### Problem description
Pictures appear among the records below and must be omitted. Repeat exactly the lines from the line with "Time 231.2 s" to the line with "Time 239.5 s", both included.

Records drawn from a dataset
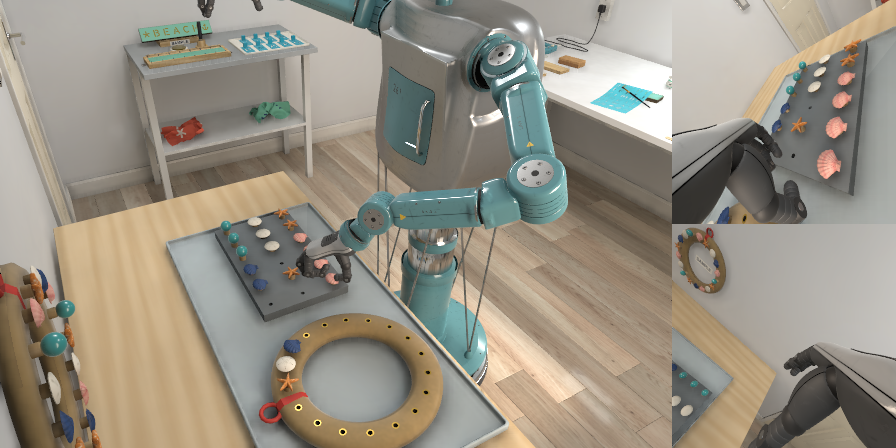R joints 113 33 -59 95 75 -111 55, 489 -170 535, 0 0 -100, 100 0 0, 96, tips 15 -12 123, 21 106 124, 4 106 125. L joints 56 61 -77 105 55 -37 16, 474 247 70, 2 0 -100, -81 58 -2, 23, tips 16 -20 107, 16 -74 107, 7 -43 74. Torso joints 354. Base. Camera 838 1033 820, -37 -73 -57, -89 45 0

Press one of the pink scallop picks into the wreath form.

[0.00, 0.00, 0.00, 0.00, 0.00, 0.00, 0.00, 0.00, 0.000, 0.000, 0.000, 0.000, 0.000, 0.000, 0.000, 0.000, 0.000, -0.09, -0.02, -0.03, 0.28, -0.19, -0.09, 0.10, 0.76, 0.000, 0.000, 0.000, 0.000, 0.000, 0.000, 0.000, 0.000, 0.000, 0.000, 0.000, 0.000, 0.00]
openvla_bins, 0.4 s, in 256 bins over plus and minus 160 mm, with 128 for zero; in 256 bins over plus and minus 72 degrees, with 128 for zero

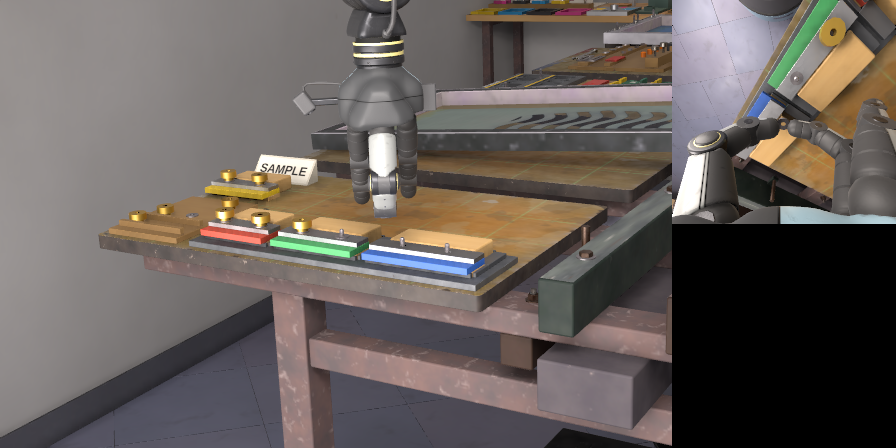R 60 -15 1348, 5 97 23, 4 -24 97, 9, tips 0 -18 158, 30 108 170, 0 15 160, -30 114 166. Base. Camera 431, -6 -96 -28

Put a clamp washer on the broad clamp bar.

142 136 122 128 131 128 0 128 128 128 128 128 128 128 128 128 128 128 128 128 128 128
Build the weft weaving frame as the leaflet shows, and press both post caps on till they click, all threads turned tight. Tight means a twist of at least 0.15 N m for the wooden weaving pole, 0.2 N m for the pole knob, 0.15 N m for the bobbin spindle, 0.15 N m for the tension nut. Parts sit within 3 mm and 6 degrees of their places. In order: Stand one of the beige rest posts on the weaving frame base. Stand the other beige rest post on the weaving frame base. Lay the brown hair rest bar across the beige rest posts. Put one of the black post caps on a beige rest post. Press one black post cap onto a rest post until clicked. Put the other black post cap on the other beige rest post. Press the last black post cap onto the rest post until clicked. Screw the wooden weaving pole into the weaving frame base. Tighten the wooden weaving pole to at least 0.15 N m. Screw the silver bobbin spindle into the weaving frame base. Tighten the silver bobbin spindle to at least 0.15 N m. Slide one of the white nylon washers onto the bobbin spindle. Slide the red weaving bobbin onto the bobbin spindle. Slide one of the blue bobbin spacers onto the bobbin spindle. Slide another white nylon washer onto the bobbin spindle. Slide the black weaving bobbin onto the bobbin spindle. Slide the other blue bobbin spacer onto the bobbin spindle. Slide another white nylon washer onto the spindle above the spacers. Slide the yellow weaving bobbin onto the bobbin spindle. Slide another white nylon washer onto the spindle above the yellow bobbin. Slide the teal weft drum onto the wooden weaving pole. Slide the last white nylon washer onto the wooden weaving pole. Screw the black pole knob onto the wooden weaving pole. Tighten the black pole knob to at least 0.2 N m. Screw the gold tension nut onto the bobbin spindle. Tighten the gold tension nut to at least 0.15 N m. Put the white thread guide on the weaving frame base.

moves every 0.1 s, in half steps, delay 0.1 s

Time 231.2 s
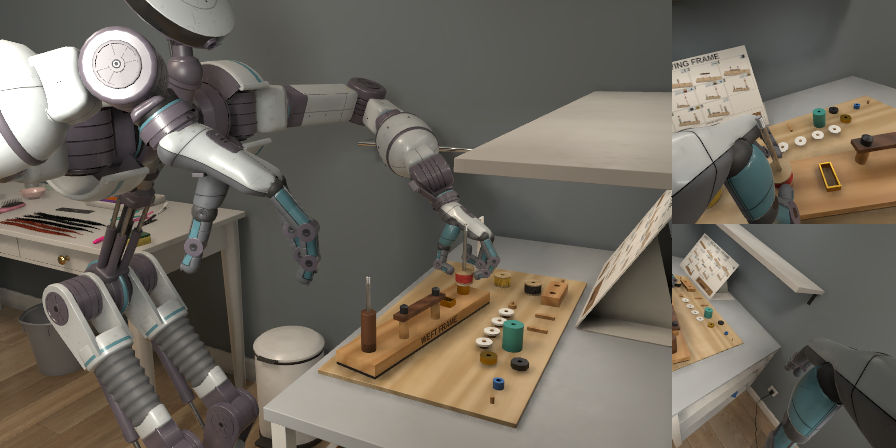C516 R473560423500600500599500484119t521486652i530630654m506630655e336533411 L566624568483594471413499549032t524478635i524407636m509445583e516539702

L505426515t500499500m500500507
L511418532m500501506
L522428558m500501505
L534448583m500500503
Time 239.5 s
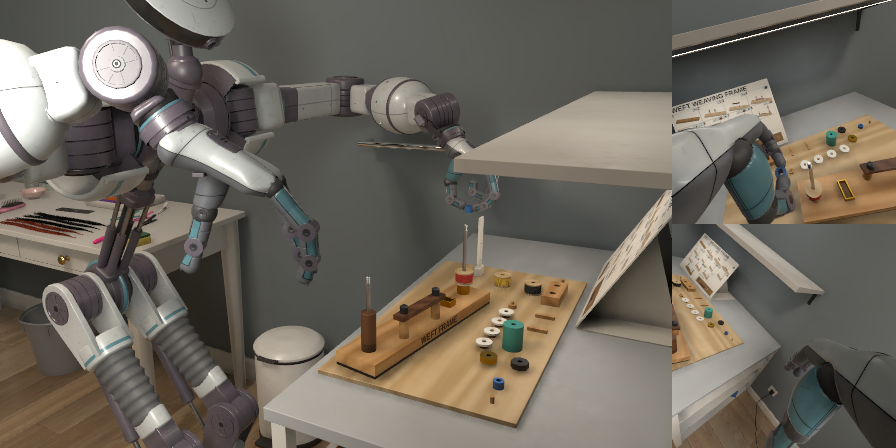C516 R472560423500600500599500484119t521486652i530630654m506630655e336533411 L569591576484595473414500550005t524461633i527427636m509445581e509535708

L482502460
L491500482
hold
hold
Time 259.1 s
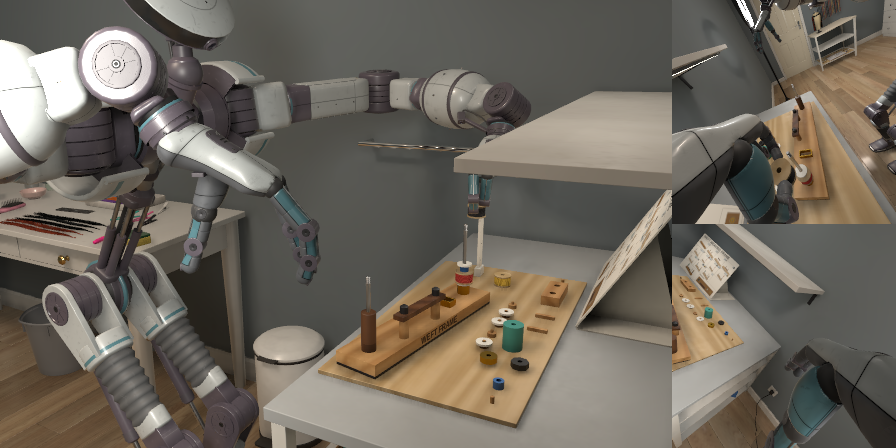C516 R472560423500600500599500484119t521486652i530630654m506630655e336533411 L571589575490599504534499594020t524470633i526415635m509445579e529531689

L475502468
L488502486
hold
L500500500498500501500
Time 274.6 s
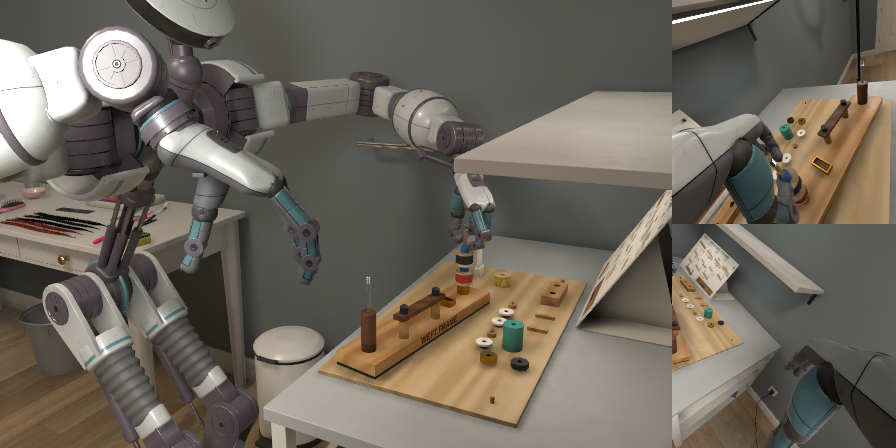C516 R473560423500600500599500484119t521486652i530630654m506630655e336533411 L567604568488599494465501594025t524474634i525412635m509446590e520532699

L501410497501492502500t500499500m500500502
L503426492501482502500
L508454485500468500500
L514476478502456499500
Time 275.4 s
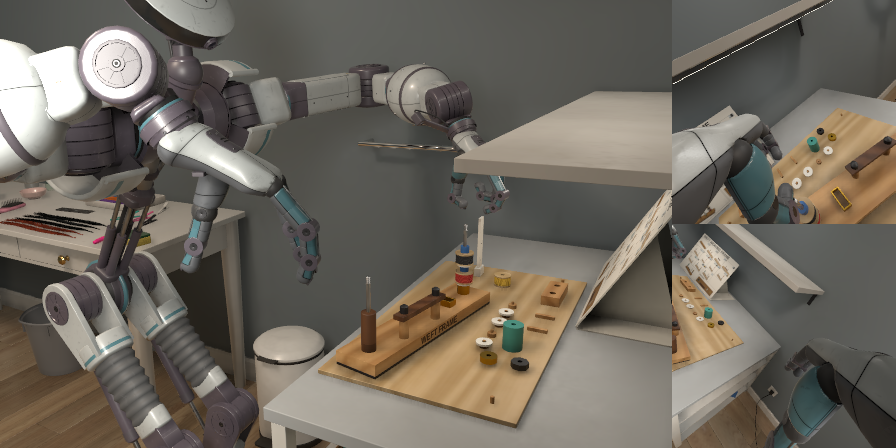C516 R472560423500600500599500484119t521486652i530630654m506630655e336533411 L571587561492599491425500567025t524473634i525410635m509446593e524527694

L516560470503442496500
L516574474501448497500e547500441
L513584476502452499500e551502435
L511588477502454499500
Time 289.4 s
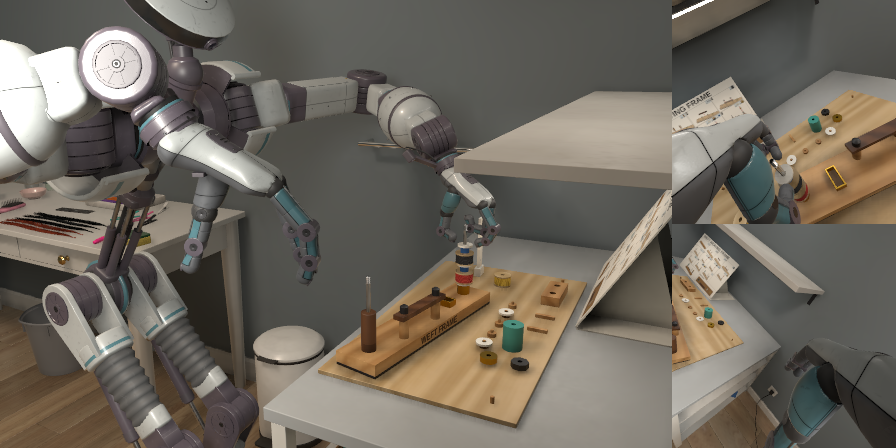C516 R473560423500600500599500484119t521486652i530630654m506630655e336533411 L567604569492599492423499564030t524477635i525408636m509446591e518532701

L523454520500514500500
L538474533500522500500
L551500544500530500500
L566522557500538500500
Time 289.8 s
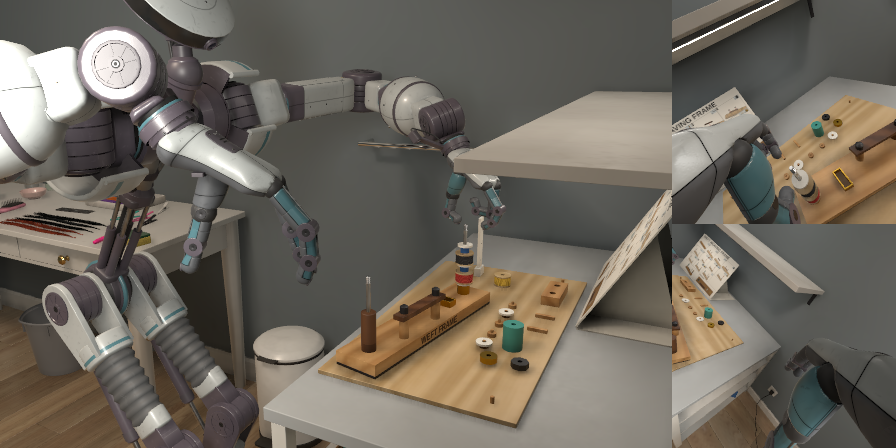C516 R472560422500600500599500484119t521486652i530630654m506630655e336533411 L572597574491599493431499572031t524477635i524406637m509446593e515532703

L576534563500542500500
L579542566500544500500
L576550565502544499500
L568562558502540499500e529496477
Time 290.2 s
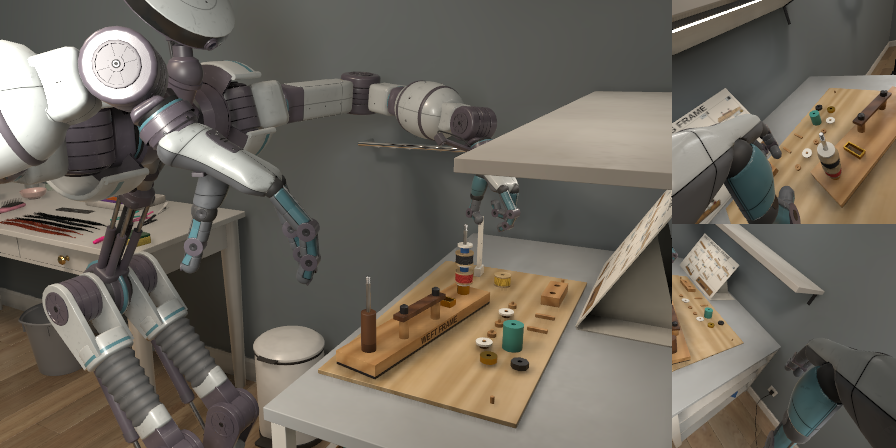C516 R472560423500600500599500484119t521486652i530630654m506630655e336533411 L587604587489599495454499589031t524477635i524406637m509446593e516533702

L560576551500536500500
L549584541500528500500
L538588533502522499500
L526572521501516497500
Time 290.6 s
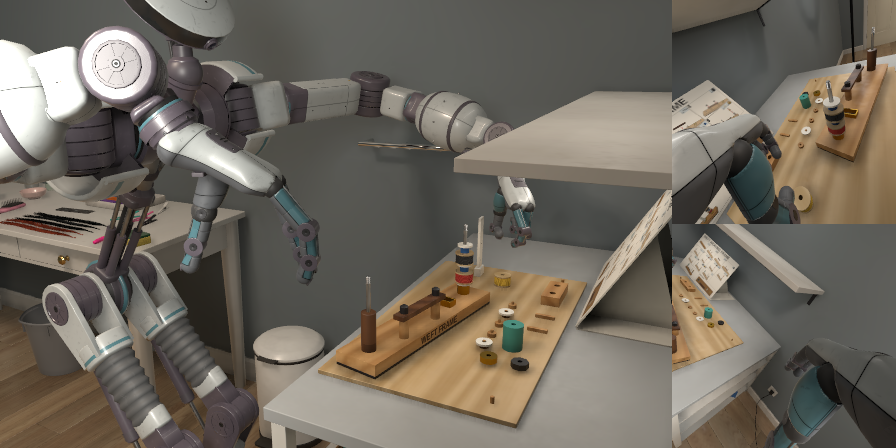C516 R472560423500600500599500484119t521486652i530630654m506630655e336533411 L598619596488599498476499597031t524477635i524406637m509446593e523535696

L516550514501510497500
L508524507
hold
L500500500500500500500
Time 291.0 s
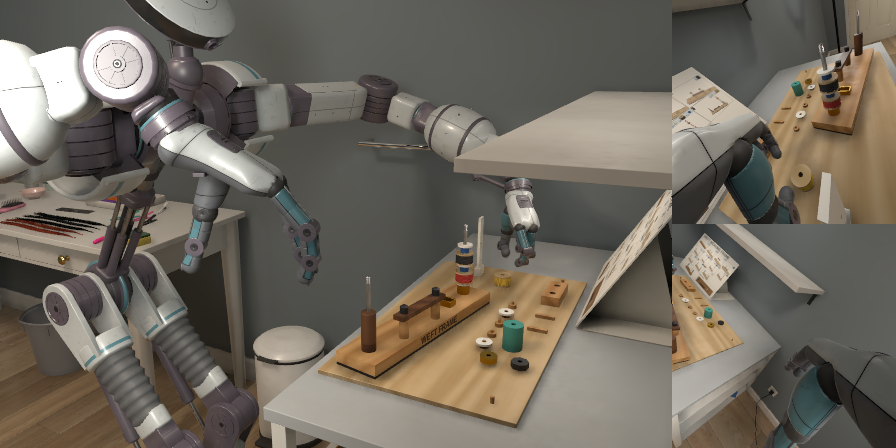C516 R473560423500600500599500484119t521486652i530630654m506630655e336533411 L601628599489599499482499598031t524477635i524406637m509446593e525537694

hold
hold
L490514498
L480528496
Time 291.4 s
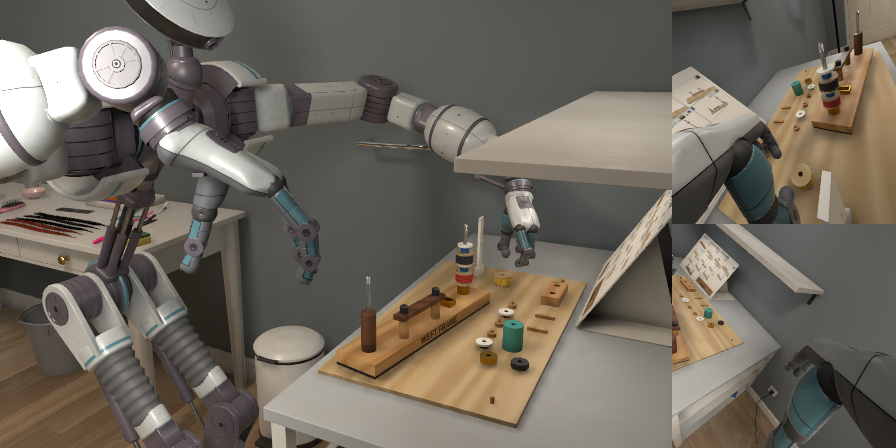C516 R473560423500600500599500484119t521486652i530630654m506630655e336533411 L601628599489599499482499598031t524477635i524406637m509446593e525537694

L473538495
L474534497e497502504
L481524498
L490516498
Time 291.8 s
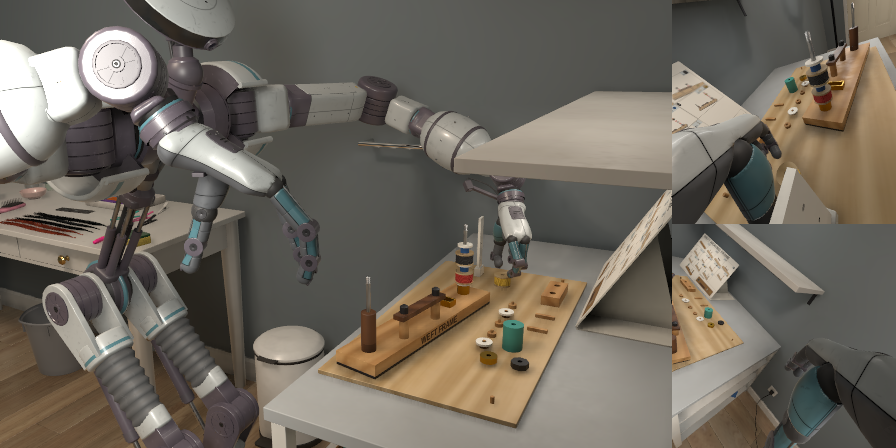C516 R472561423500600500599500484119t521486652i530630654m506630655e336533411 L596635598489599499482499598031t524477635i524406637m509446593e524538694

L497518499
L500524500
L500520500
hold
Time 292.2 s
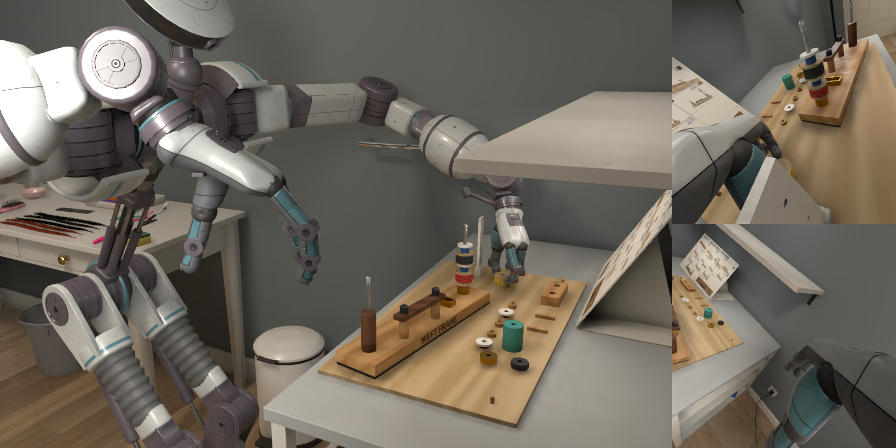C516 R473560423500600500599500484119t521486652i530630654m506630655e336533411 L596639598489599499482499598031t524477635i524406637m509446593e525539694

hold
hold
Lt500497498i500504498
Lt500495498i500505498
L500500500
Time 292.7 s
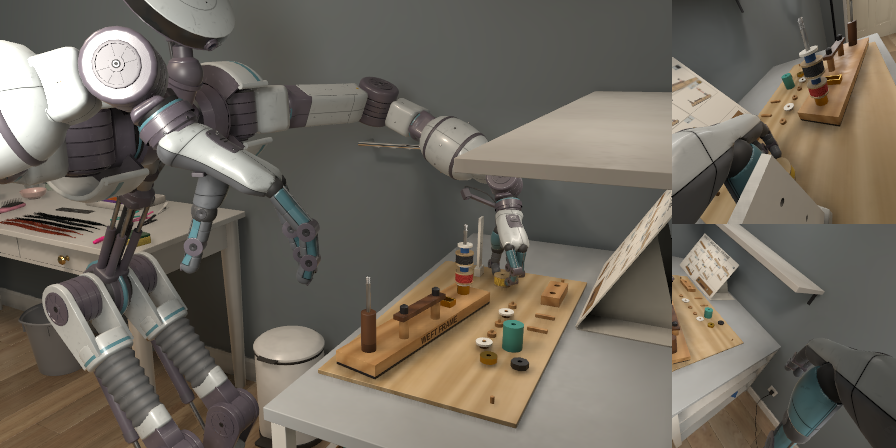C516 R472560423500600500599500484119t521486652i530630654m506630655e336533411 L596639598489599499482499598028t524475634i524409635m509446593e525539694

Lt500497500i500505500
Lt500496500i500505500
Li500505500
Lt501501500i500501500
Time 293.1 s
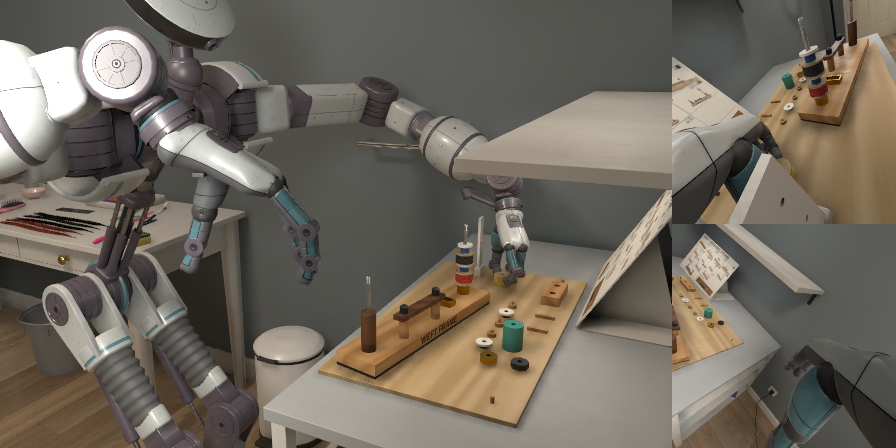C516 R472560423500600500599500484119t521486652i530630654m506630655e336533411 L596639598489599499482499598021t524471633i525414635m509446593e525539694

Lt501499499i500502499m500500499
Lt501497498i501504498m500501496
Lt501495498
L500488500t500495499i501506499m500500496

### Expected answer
Time 231.2 s
C516 R473560423500600500599500484119t521486652i530630654m506630655e336533411 L566624568483594471413499549032t524478635i524407636m509445583e516539702

L505426515t500499500m500500507
L511418532m500501506
L522428558m500501505
L534448583m500500503
Time 239.5 s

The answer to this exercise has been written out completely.